Chatbot PDF Reader

This application is a conversational AI assistant that can answer questions based on the contents of PDF documents. It utilizes LangChain, FAISS, Pinecone, and Streamlit to build a chat interface that interacts with users in real time.

Features

  • Conversational AI: Ask questions related to the content of the uploaded PDF documents.
  • Document Retrieval: Retrieve relevant information from large documents.
  • Supports Pinecone and FAISS: Optionally use Pinecone for vector storage or FAISS for local vector storage.
  • Streamlit UI: User-friendly interface to interact with the AI assistant.

Prerequisites

  • Python 3.8 or later
  • Virtual environment (optional but recommended)

Installation

  1. Clone the repository:

    git clone https://github.com/nirasha-nelki/Chatbot-PDF-Reader.git
    cd chatbot-pdf-reader
  2. Create and activate a virtual environment:

    python -m venv .venv
    .venv\Scripts\activate  
  3. Install the required packages:

    pip install -r requirements.txt
  4. Set up environment variables by creating a .env file in the root directory with the following content:

    PINECONE_API_KEY=your_pinecone_api_key
    INDEX=your_pinecone_index_name
    GROQ_API_KEY=your_groq_api_key
  5. If you plan to use Pinecone, ensure that the pincecone_flag is set to True in backend.py.
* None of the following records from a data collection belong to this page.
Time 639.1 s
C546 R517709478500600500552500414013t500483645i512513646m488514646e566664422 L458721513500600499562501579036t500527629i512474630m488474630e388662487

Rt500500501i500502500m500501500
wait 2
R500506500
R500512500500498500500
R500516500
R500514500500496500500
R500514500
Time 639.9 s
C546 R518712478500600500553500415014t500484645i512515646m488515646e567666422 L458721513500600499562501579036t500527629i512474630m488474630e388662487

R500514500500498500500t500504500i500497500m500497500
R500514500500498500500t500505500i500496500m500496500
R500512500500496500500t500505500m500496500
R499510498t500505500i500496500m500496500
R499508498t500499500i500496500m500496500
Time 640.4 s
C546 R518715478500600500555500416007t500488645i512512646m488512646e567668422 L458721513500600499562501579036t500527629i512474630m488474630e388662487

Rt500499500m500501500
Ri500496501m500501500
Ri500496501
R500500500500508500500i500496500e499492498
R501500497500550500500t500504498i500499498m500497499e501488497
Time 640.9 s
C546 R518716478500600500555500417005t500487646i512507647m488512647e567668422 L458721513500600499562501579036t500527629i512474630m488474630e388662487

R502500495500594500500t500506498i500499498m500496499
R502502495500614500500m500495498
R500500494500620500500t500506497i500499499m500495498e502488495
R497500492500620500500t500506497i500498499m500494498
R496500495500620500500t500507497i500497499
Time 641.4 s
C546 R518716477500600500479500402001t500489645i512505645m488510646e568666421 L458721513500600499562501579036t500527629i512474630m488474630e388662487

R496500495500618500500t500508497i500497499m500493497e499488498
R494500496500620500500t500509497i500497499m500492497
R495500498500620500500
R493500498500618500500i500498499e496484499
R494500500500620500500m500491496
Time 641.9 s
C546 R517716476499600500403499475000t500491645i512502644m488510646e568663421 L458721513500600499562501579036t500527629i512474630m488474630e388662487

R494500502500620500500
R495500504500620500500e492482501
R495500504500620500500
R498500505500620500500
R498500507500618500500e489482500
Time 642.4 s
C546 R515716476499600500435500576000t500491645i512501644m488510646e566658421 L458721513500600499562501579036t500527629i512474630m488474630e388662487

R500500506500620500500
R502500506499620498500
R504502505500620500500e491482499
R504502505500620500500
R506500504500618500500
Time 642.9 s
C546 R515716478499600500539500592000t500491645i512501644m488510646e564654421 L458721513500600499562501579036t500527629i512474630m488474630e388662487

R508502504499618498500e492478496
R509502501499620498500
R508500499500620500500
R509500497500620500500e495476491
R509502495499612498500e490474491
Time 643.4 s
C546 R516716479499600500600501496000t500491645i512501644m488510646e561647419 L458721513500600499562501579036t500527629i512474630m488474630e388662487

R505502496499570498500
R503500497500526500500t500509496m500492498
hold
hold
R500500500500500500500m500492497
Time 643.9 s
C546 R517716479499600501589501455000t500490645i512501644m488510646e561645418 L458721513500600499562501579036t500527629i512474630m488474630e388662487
Otherwise, leave it as False to use FAISS.

Usage

  1. Ingest Documents: Run the following command to ingest documents into Pinecone (if using Pinecone):

    python uploaddocs.py
  2. Run the Streamlit App: Start the application by running:

    streamlit run chatui.py
  3. Interact with the Chatbot: Open the provided URL in your web browser, and start asking questions based on the uploaded documents.

Application Structure

  • chatui.py: The main Streamlit app file that sets up the chat UI and handles user interactions.
  • backend.py: Contains the logic for interacting with the language model, managing chat history, and retrieving relevant document sections.
  • uploaddocs.py: Handles document ingestion into Pinecone, splitting the document into manageable chunks, and storing them in the vector store.
  • requirements.txt: List of Python packages required to run the application.
  • doc/: A folder to store the documents (PDF files) that will be used by the chatbot.

Acknowledgements

This project uses LangChain, Streamlit, Pinecone, and FAISS.